Immunotherapy serves as a potential catalyst that could redefine the landscape of oncological treatments, extending its influence even to mCRC. The conventional therapeutic paradigm, which previously limited its efficacy to patients with MSI, may soon find itself eclipsed. This shift is propelled by an increasingly profound comprehension of the intricacies of immunoresistance and immune editing within the intricate milieu of the TME. The work conducted by Garcia-Vicién G. et al. [
6] plunges into the spatial intricacies of lymphocytic infiltrates within liver metastases, contextualized by the intricate tapestry of histologic growth patterns (HGP). Employing cutting-edge multispectral digital pathology techniques, this study meticulously characterizes three distinct localizations within the tumor landscape: the tumor periphery, the invasive margin, and the central tumoral areas. Within this landscape, the authors methodically dissect various histological sub-categories, including the central regions typified by mature stroma with low tumor cellularity, malignant cells interfacing with hepatocytes, regions exhibiting reactive stroma, fibrous capsule growth patterns, normal liver parenchyma, and diminutive tumor portions measuring 100 μm. Notably, the areas involving malignant cells in contact with hepatocytes (referred to as ndHGP) are predominantly populated by CD4+ cell subsets. This intriguing observation led to the hypothesis that these CD4+ cell subsets may possess immune-suppressive capabilities, opening up the possibility of their potential utility in immune-checkpoint-based therapy. While it is important to acknowledge that this study primarily serves as an exploratory endeavor, sparking hypotheses rather than drawing definitive conclusions, it undeniably lays the foundation for future investigations aiming to unravel the nuanced functional attributes of these distinct immune-cell subsets.

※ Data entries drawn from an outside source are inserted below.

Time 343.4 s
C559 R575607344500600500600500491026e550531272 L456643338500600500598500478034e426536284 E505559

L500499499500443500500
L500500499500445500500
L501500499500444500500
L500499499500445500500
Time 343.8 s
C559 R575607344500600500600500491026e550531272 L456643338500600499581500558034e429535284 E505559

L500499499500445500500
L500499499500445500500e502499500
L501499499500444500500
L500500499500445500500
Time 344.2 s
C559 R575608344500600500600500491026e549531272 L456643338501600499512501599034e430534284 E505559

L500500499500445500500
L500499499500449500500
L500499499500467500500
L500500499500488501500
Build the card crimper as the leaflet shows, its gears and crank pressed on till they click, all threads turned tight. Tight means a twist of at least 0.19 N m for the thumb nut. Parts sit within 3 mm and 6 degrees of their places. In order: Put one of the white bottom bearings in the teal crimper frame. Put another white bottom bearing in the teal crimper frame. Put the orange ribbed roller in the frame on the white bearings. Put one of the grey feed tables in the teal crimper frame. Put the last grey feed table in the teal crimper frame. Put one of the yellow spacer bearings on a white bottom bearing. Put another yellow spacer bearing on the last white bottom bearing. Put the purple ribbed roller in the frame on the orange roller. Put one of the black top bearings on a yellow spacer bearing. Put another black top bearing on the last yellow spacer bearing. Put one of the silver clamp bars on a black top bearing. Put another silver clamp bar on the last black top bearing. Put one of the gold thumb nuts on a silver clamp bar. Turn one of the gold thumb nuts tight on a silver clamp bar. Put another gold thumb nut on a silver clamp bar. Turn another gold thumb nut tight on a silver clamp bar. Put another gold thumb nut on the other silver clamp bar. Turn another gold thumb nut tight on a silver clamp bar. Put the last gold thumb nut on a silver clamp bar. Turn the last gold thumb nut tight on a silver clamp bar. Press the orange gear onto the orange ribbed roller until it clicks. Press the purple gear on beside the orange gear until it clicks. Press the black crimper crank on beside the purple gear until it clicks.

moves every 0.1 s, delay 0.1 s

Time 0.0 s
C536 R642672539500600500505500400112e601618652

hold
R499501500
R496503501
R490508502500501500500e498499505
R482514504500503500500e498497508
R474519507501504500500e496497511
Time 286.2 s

Finally, we express our appreciation to Seely KD et al. [
7] for their valuable contribution to this Special Issue, shedding light on one of the most intriguing frontiers in oncological research: the intricate relationship between the gut microbiome and phenomena associated with tumor progression. Mounting evidence suggests that the diversity of bacteria does not merely promote carcinogenesis in primary colorectal cancer; it also exerts an influence on the advancement of metastases and the selection of target organs by reshaping the TME at both primary tumor sites and distant metastatic locations. The authors present a meticulously crafted and scientifically rigorous and critical review, offering readers a comprehensive understanding of the complex interplay between bacteria and the metastatic process. They have conducted a thorough examination of how bacterial infection influences carcinogenesis, tumor expansion, and the dissemination of cancer cells. Furthermore, their review of the literature has elucidated the intricate role of the lymphatic and venous systems in facilitating tumor metastasis under the influence of microbial factors. Notably, certain bacteria have demonstrated a remarkable capacity to enhance the EMT, a pivotal step in the metastatic cascade. Beyond this, bacteria can also actively shape the microenvironment and modulate the local immune profile at metastatic sites. Processes such as biofilm formation and coordinated migration along with quorum-sensing mechanisms enable bacteria to self-regulate, attract host cells, and establish a conducive, pre-metastatic niche at distant locations, thus fostering an environment conducive to tumor cell survival and proliferation. In light of these insights, the authors aptly propose that exploring early interventions, including targeted antibiotic therapy, holds promise as a strategy for mitigating metastatic dissemination in the presence of bacterial infections.
This Special Issue demonstrates how the phenomenology of cancer and metastasis is exceedingly complex, involving multiple scientific dimensions that, both from a prognostic and therapeutic perspective, are destined to be integrated in the future to enhance diagnostic and therapeutic strategies.